In view of the fact that the authorities failed to formally invoke any legal basis justifying the detention of Çevik, the Working Group considered that his detention is arbitrary, falling within category I of the arbitrary detention categories referred to by the Working Group when considering cases submitted to it.

The Working Group has also noted that the Çevik’s legal counsel has not been able to contact his client frequently and in private and that the investigation against him is being carried out under certain limitations in terms of access to the file by his legal counsel.

The Working Group is also aware that Çevik only met four times with his lawyers during the nine months of his deprivation of liberty and that both he and the lawyer have had limited access to the case files to obtain samples from it, in accordance with the rules of procedure applicable in Turkey. The Working Group further notes with concern
that a lawyer hired by Çevik was accused of being a Gülen follower and disbarred.

The Working Group is not convinced that the restriction on the disclosure of information to Çevik in order to prepare his legal defence was proportionate, or that the non-disclosure of the file to the lawyer and Çevik protected the legitimate aim of national security.

In view of the foregoing, the Working Group is convinced that the right of Çevik to have effective legal representation, adequate time and facilities for the preparation of his defense and to communicate with counsel of his own choosing has not been respected by the Government of Turkey, in violation of article 14 (3) (b) of the Covenant and principle 17.1 of the Body of Principles for the Protection of All Persons under Any
Form of Detention or Imprisonment.

The Working Group further recalls that according to principle 9 of the United Nations Basic Principles and Guidelines on Remedies and Procedures on the Right of Anyone Deprived of their Liberty to Bring Proceedings Before a Court, legal counsel shall be able to carry out their functions effectively and independently, free from fear of reprisal, interference, intimidation, hindrance or harassment. The Working Group will refer the present case to the Special Rapporteur on the independence of judges and lawyers for further consideration.

The Working Group notes that Çevik reportedly appealed to the Constitutional Court in September 2016 and that the Court has not yet ruled on the case. The Working Group considers that such a delay in addressing the matter by the State violates the relevant rules of international law, in particular the right to bring proceedings before a court without delay to challenge the lawfulness of the deprivation of liberty (article 9 (4) of the Covenant). In addition, the Working Group would like to recall that no substantial waiting period, de jure or de facto, shall exist before a detainee can bring a first challenge to the arbitrariness and lawfulness of the detention.

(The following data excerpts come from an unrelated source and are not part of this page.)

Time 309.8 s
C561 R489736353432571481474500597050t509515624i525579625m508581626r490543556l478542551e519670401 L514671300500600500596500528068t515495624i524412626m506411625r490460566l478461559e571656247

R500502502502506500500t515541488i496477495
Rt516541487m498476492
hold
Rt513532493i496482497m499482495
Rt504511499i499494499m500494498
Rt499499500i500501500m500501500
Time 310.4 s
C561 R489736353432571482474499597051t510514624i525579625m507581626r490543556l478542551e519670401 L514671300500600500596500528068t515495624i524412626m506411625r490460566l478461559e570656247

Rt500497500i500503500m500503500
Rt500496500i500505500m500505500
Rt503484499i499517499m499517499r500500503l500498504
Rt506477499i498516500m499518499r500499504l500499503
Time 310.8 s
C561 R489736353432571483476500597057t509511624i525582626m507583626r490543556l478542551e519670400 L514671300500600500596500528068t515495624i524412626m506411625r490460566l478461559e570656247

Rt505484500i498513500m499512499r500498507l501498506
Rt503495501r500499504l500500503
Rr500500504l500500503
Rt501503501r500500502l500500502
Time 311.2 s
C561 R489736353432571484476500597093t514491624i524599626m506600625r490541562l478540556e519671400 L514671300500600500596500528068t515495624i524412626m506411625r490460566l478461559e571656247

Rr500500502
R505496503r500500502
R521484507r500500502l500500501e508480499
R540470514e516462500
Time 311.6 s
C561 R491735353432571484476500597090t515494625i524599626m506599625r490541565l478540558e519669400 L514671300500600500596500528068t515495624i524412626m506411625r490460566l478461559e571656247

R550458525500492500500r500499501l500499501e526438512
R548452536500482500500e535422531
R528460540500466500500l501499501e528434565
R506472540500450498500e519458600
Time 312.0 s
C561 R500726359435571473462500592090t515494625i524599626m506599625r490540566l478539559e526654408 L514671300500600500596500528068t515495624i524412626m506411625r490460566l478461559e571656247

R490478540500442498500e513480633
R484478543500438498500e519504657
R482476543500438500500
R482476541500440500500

Furthermore, the Working Group wishes to recall that the right to challenge the lawfulness of detention before a court is a self-standing human right, which is essential to preserve legality in a democratic society. That right, which constitutes a peremptory norm of international law, applies to all forms of deprivation of liberty, to all situations of deprivation of liberty, including not only to detention for purposes of criminal proceedings but also to situations of detention under administrative and other fields of law, including military detention, security detention and detention under counter-terrorism measures.

The Working Group wishes to reiterate the position of the Commissioner for Human Rights on the “urgency of reverting to ordinary procedures and safeguards, by ending the state of emergency as soon as possible. Until then, the authorities should start rolling back the deviations from such procedures and safeguards as quickly as possible, through a nuanced, sector-by-sector and case-by-case approach.”

The Working Group consequently finds that the non-observance of the international norms relating to the right to a fair trial, established in the Universal Declaration of Human Rights and in the relevant international instruments ratified by Turkey, is of such gravity as to give the deprivation of liberty of Çevik an arbitrary character and falls within category III of the arbitrary detention categories referred to by the Working Group when considering cases submitted to it.